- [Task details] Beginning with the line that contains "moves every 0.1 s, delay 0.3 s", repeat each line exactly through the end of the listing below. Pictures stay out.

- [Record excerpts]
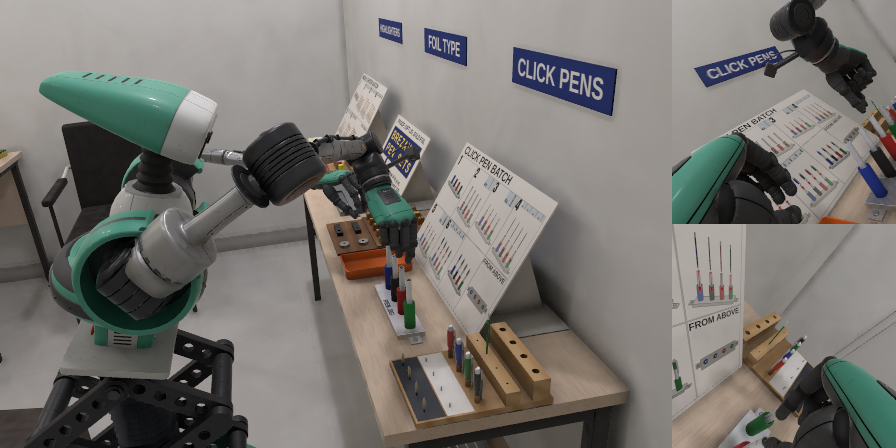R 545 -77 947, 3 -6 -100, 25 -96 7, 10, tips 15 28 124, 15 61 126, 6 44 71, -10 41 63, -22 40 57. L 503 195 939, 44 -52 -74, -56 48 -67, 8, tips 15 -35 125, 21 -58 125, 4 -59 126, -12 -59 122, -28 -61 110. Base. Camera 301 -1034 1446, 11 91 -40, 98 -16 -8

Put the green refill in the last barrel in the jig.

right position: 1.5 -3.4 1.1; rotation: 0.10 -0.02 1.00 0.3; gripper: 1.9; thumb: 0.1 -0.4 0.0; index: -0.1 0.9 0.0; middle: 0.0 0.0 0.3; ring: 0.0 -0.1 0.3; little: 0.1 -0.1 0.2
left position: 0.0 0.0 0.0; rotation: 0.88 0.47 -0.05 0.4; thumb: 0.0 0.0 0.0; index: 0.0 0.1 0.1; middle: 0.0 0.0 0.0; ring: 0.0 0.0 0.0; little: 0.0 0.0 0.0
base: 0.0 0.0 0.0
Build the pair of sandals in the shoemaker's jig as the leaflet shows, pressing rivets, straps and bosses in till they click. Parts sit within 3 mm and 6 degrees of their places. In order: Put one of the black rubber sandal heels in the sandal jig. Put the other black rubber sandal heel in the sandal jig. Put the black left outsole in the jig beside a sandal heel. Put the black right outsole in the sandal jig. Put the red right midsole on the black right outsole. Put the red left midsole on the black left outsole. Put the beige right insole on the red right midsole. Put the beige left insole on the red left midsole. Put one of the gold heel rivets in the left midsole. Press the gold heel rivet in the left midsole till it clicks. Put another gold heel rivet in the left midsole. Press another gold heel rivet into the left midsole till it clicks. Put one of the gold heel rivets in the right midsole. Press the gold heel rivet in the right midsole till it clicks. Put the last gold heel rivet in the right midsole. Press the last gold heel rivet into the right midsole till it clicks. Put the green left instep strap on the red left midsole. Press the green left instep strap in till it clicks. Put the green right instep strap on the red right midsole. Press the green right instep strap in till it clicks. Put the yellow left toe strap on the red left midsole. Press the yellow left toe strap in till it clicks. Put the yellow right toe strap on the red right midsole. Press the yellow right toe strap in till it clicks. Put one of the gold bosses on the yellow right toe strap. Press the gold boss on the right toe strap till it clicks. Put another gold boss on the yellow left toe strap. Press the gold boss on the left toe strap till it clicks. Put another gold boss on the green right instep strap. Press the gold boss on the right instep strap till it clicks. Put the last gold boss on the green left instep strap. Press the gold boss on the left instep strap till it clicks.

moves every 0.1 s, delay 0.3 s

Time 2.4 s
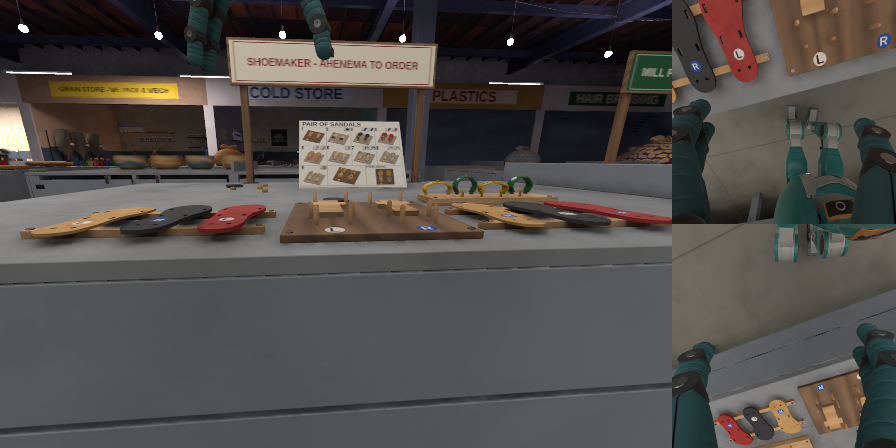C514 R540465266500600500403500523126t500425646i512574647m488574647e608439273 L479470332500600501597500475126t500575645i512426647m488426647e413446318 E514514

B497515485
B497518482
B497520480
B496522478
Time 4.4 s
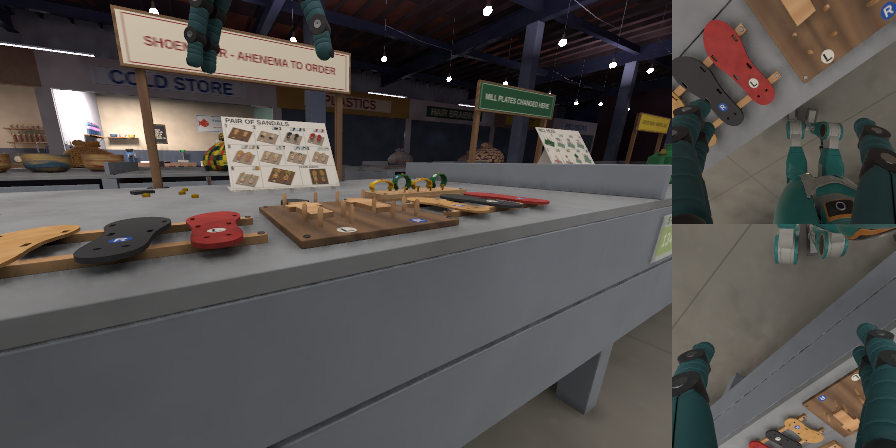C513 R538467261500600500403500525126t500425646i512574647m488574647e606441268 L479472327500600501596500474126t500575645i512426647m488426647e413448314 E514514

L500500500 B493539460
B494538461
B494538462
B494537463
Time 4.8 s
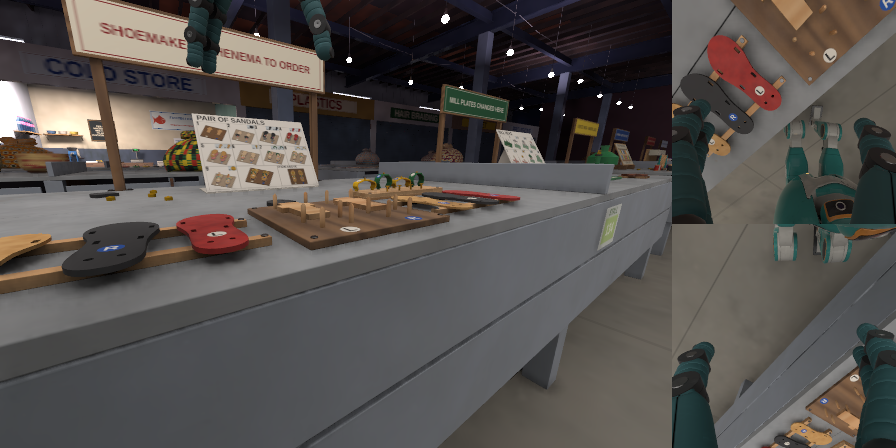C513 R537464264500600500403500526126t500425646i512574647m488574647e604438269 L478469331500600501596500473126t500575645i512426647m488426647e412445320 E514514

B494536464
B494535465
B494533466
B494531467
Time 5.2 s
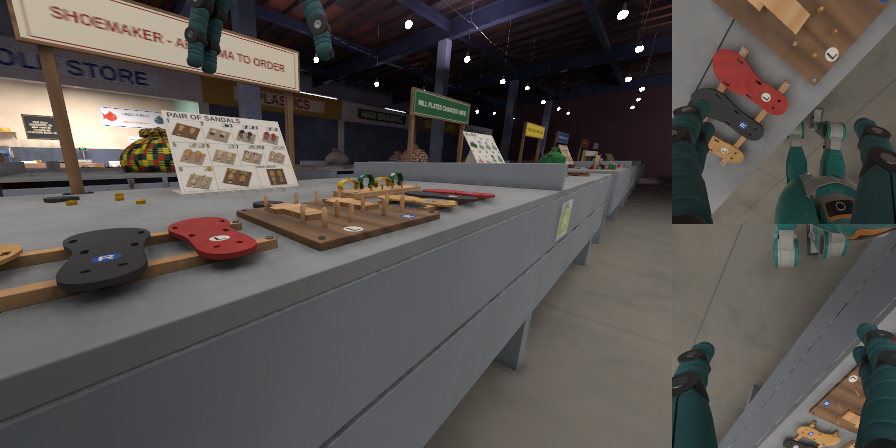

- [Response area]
moves every 0.1 s, delay 0.3 s

Time 2.4 s
C514 R540465266500600500403500523126t500425646i512574647m488574647e608439273 L479470332500600501597500475126t500575645i512426647m488426647e413446318 E514514

B497515485
B497518482
B497520480
B496522478
Time 4.4 s
C513 R538467261500600500403500525126t500425646i512574647m488574647e606441268 L479472327500600501596500474126t500575645i512426647m488426647e413448314 E514514

L500500500 B493539460
B494538461
B494538462
B494537463
Time 4.8 s
C513 R537464264500600500403500526126t500425646i512574647m488574647e604438269 L478469331500600501596500473126t500575645i512426647m488426647e412445320 E514514

B494536464
B494535465
B494533466
B494531467
Time 5.2 s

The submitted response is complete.